Generalized Nash games with shared constraints represent an extension of Nash games in which strategy sets are coupled across players through a shared or common constraint. The equilibrium conditions of such a game can be compactly stated as a quasi-variational inequality (QVI), an extension of the variational inequality (VI). In (Eur. J. Oper. Res. 54(1):81–94, 1991), Harker proved that for any QVI, under certain conditions, a solution to an appropriately defined VI solves the QVI. This is a particularly important result, given that VIs are generally far more tractable than QVIs. However Facchinei et al. (Oper. Res. Lett. 35(2):159–164, 2007) suggested that the hypotheses of this result are difficult to satisfy in practice for QVIs arising from generalized Nash games with shared constraints. We investigate the applicability of Harker’s result for these games with the aim of formally establishing its reach. Specifically, we show that if Harker’s result is applied in a natural manner, its hypotheses are impossible to satisfy in most settings, thereby supporting the observations of Facchinei et al. But we also show that an indirect application of the result extends the realm of applicability of Harker’s result to all shared-constraint games. In particular, this avenue allows us to recover as a special case of Harker’s result, a result provided by Facchinei et al. (Oper. Res.

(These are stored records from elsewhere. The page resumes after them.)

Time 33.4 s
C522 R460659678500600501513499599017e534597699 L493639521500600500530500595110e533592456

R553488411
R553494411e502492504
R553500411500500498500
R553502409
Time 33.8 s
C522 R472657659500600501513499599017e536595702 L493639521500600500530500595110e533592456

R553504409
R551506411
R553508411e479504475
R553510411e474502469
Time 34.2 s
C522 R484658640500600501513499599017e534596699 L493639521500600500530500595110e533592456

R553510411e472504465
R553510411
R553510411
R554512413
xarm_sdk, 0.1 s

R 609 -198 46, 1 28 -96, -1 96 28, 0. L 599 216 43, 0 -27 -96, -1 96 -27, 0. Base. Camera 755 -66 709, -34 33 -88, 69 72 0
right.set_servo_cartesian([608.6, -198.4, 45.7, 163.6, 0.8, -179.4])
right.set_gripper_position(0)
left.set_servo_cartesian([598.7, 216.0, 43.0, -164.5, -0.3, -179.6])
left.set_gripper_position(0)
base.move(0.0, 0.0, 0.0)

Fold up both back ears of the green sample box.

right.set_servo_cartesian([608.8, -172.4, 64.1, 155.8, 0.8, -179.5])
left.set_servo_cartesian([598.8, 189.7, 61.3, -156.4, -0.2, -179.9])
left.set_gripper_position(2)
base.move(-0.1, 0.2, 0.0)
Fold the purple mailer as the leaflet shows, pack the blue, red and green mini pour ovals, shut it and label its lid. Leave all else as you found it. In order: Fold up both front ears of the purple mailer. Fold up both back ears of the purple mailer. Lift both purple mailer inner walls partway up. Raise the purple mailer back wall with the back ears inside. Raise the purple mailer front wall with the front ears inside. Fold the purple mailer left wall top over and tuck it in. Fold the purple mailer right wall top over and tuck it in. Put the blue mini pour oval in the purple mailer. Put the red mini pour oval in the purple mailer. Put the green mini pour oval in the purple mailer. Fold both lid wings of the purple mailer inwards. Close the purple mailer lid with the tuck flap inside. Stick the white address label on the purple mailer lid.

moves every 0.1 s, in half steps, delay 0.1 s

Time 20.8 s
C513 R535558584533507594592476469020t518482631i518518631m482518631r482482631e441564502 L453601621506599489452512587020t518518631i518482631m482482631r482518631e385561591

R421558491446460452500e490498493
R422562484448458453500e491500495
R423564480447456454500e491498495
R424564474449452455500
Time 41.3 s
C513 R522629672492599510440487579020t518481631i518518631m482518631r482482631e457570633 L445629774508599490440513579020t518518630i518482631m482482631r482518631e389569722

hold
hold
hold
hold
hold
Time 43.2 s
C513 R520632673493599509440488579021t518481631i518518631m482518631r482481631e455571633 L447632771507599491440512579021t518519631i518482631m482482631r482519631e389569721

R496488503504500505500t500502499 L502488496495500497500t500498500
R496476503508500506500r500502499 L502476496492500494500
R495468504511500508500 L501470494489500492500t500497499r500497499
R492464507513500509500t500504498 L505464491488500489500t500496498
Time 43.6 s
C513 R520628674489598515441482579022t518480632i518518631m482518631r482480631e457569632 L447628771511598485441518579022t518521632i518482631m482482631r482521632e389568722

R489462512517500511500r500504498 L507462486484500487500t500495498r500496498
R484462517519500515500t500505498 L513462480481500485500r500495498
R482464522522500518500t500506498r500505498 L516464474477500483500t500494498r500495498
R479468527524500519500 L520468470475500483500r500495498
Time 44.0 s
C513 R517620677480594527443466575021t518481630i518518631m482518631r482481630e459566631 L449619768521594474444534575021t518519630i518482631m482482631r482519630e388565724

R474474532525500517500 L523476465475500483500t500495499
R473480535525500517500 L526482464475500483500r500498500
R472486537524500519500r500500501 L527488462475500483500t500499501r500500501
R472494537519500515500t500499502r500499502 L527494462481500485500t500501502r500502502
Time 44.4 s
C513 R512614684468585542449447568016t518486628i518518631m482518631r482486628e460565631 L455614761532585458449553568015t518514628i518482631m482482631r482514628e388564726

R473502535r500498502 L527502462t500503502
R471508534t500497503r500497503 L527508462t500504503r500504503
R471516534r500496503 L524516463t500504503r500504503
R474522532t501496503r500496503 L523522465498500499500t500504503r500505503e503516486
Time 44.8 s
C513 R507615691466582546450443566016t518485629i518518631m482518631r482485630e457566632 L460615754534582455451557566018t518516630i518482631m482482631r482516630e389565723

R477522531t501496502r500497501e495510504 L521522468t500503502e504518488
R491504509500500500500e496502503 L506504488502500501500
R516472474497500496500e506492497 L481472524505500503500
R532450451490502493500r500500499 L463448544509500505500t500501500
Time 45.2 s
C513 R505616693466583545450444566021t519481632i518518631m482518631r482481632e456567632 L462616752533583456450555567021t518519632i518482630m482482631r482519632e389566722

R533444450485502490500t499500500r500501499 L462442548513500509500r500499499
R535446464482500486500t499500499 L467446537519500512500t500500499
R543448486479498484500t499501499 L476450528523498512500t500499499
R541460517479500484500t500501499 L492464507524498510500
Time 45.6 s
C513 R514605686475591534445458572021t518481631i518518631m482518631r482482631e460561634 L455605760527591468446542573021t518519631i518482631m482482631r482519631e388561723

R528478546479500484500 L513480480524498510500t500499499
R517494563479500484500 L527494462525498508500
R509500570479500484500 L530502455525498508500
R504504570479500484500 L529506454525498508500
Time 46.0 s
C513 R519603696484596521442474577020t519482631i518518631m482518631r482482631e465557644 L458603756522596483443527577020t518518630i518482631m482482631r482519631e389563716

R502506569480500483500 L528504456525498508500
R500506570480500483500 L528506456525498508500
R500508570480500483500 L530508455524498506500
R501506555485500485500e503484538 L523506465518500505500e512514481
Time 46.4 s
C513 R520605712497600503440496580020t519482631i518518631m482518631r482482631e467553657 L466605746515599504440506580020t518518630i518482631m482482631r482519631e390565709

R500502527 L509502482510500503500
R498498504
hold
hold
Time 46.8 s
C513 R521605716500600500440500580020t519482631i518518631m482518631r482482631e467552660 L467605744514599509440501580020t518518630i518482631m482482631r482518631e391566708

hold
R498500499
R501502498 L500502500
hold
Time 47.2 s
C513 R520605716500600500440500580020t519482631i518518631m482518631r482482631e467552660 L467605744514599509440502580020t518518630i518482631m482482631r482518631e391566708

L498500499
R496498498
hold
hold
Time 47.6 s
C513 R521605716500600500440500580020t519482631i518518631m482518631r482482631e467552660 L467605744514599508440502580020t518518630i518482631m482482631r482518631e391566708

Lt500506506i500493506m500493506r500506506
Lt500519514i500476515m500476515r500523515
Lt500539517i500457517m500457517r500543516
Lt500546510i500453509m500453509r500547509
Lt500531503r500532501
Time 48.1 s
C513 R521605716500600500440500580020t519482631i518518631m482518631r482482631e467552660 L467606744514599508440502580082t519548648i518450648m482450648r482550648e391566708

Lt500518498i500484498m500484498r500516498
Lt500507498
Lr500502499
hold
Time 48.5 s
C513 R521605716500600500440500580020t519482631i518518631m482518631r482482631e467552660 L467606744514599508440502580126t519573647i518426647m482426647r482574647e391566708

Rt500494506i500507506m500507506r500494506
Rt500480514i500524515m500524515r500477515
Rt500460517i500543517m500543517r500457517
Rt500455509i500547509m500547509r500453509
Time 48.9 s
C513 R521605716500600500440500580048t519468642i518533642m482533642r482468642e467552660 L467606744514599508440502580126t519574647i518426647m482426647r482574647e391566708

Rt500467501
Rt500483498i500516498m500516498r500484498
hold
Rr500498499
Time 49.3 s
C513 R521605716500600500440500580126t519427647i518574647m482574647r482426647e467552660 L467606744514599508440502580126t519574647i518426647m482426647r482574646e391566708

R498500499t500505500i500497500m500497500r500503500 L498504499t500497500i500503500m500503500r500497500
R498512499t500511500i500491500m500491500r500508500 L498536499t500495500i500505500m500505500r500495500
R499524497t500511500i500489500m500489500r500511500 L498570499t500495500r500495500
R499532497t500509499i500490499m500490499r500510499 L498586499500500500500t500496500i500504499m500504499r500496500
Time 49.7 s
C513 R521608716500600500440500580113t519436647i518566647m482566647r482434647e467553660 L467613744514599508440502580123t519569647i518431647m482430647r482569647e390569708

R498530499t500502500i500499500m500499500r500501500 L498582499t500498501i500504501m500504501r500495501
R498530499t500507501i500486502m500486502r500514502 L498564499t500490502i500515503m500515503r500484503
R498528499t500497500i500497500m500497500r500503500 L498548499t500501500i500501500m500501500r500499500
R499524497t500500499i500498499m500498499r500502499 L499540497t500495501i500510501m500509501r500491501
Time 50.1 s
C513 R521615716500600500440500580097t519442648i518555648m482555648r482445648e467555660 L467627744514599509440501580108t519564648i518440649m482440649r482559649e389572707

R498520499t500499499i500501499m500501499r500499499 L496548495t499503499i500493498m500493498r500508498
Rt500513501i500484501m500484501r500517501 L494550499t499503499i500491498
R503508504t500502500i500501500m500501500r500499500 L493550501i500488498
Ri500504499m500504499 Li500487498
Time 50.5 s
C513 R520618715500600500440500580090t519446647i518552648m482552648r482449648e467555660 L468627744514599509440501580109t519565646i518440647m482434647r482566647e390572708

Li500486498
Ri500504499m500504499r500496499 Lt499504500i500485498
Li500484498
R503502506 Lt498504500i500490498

Lett. 35(2):159–164, 2007), in which it is shown that a suitably defined VI provides a solution to the QVI of a shared-constraint game.

Suggested Citation

  • Ankur A. Kulkarni & Uday V. Shanbhag, 2012. "Revisiting Generalized Nash Games and Variational Inequalities," Journal of Optimization Theory and Applications, Springer, vol. 154(1), pages 175-186, July.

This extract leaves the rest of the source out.